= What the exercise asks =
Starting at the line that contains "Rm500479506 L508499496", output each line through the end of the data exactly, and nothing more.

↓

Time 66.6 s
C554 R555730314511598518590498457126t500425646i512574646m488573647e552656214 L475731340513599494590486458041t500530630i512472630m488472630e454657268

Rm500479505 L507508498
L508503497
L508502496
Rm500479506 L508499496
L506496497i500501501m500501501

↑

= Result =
Rm500479506 L508499496
L506496497i500501501m500501501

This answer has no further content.